Avro SerDe for Apache Spark structured APIs.
Apache License 2.0
229 stars 75 forks source link

How to handle deserialization issues in from_avro? #182

Closed nsanglar closed 3 years ago

nsanglar commented 3 years ago

Hello!

I am currently facing the following issue:

  1. We get avro records from a topic that we read with spark streaming (2.4.x)
  2. One of the avro record contains some malformed byte array (the type is bytes with logical type decimal)
  3. This makes the deserialization fail, and the job cannot commit the processed offset since it aborts.
  4. Upon restart, the job re-reads the faulty data and cannot go further

I would like to be able to ignore such cases where deserialization fails, but am struggling to find a nice solution.
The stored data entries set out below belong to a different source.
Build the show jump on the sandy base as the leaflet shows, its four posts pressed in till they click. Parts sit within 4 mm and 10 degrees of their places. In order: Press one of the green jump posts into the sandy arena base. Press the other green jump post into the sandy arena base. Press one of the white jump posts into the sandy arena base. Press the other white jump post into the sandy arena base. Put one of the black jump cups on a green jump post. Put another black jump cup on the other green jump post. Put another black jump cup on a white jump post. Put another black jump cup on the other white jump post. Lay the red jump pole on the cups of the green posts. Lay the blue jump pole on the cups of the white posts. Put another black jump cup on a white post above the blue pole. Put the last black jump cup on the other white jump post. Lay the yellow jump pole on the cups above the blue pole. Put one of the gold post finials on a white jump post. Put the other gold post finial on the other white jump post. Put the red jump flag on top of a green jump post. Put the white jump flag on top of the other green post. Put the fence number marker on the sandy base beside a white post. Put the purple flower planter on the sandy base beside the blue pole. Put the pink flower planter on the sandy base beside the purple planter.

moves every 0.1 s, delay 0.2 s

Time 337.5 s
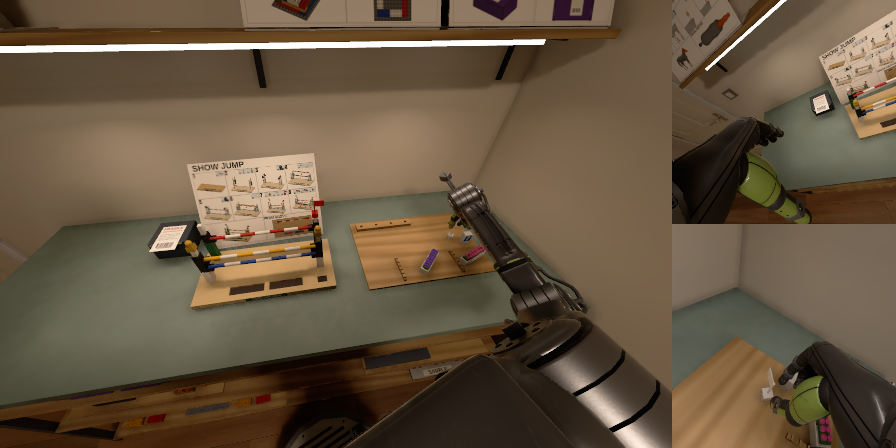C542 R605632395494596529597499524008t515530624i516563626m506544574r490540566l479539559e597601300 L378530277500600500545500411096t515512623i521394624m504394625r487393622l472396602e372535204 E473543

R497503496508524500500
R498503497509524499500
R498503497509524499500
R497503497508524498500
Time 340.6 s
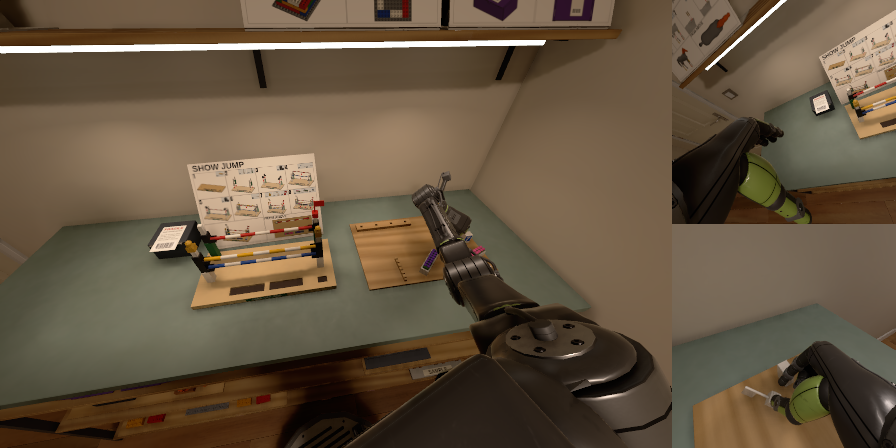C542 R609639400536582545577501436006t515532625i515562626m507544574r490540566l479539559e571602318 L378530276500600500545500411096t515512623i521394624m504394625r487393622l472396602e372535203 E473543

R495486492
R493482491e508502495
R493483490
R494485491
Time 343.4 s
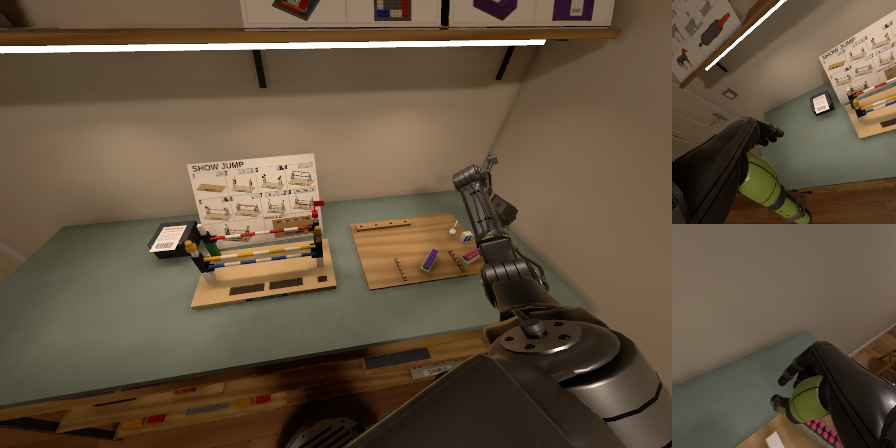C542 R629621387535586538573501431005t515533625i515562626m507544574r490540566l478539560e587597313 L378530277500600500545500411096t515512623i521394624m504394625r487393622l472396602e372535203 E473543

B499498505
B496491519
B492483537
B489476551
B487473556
Would you have any idea?

cerveada commented 3 years ago

Hello, sorry right now there is no option in Abris to solve that. I created a ticket for it #183. For now the only option is to detect and replace/fix that row before Abris is called.

moyphilip commented 3 years ago

@nsanglar hey do you have a solution for your problem? I ran into a similar issue.

nsanglar commented 3 years ago

@moyphilip I currently have a fork of the project in which I apply a different logic here: https://github.com/AbsaOSS/ABRiS/blob/6520a91962708189b340c87b9dfa1c482f0d7480/src/main/scala/za/co/absa/abris/avro/sql/AvroDataToCatalyst.scala#L82

I just don't throw an exception but return an empty row and log some error. I guess this is quite specific to my use case, so I am not sure this would be appropriate to incoporate it upstream.

ScaddingJ commented 2 years ago

@nsanglar how did you manage to return an empty row in your use case? I have a reason to do the same in mine.